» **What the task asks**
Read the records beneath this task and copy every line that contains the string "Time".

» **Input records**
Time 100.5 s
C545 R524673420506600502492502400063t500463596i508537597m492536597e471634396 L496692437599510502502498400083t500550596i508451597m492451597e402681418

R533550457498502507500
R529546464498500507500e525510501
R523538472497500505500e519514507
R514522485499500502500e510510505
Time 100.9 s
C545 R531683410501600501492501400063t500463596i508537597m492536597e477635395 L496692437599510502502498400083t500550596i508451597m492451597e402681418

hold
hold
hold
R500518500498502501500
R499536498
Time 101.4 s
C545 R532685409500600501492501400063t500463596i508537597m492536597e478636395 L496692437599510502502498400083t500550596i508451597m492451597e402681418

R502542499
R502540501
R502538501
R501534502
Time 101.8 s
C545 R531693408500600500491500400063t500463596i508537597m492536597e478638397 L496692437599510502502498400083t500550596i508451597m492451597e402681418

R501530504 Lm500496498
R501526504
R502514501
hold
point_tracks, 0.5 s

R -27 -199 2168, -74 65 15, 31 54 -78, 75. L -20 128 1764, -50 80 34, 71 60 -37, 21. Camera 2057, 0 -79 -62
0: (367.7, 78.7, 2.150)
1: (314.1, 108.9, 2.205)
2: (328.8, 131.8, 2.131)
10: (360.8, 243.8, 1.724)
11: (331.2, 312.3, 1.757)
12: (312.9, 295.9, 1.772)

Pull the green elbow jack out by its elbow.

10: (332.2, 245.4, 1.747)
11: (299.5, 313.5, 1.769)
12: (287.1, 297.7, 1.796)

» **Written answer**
Time 100.5 s
Time 100.9 s
Time 101.4 s
Time 101.8 s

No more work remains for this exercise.